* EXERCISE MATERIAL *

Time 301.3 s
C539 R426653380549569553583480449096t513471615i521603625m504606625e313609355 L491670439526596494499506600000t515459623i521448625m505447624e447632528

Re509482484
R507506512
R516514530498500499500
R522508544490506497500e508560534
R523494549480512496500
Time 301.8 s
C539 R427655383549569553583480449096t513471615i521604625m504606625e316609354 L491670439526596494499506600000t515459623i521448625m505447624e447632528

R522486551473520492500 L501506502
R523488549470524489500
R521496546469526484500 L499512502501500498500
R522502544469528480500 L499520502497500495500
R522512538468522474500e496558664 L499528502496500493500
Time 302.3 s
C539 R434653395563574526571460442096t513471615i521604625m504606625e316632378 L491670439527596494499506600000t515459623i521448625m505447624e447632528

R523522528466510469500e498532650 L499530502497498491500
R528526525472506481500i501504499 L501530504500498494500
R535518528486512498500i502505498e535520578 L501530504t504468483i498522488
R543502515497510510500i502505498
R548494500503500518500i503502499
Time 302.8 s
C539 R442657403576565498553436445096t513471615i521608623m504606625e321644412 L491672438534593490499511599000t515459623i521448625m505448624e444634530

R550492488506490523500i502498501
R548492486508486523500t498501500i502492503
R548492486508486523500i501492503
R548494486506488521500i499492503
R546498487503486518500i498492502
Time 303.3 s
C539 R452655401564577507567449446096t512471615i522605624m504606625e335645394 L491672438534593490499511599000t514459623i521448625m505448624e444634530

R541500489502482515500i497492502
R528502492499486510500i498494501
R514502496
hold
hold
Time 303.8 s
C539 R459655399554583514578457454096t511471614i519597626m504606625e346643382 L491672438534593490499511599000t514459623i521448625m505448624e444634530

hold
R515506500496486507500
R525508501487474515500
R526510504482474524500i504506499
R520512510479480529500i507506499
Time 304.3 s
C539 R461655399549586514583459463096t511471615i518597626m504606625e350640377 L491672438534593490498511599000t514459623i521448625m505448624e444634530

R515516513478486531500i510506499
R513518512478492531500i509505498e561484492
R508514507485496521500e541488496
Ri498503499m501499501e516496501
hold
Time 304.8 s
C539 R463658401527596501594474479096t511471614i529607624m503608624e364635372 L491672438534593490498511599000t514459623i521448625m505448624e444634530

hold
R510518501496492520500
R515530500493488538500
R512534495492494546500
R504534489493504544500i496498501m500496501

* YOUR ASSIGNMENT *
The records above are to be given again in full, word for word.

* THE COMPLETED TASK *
Time 301.3 s
C539 R426653380549569553583480449096t513471615i521603625m504606625e313609355 L491670439526596494499506600000t515459623i521448625m505447624e447632528

Re509482484
R507506512
R516514530498500499500
R522508544490506497500e508560534
R523494549480512496500
Time 301.8 s
C539 R427655383549569553583480449096t513471615i521604625m504606625e316609354 L491670439526596494499506600000t515459623i521448625m505447624e447632528

R522486551473520492500 L501506502
R523488549470524489500
R521496546469526484500 L499512502501500498500
R522502544469528480500 L499520502497500495500
R522512538468522474500e496558664 L499528502496500493500
Time 302.3 s
C539 R434653395563574526571460442096t513471615i521604625m504606625e316632378 L491670439527596494499506600000t515459623i521448625m505447624e447632528

R523522528466510469500e498532650 L499530502497498491500
R528526525472506481500i501504499 L501530504500498494500
R535518528486512498500i502505498e535520578 L501530504t504468483i498522488
R543502515497510510500i502505498
R548494500503500518500i503502499
Time 302.8 s
C539 R442657403576565498553436445096t513471615i521608623m504606625e321644412 L491672438534593490499511599000t515459623i521448625m505448624e444634530

R550492488506490523500i502498501
R548492486508486523500t498501500i502492503
R548492486508486523500i501492503
R548494486506488521500i499492503
R546498487503486518500i498492502
Time 303.3 s
C539 R452655401564577507567449446096t512471615i522605624m504606625e335645394 L491672438534593490499511599000t514459623i521448625m505448624e444634530

R541500489502482515500i497492502
R528502492499486510500i498494501
R514502496
hold
hold
Time 303.8 s
C539 R459655399554583514578457454096t511471614i519597626m504606625e346643382 L491672438534593490499511599000t514459623i521448625m505448624e444634530

hold
R515506500496486507500
R525508501487474515500
R526510504482474524500i504506499
R520512510479480529500i507506499
Time 304.3 s
C539 R461655399549586514583459463096t511471615i518597626m504606625e350640377 L491672438534593490498511599000t514459623i521448625m505448624e444634530

R515516513478486531500i510506499
R513518512478492531500i509505498e561484492
R508514507485496521500e541488496
Ri498503499m501499501e516496501
hold
Time 304.8 s
C539 R463658401527596501594474479096t511471614i529607624m503608624e364635372 L491672438534593490498511599000t514459623i521448625m505448624e444634530

hold
R510518501496492520500
R515530500493488538500
R512534495492494546500
R504534489493504544500i496498501m500496501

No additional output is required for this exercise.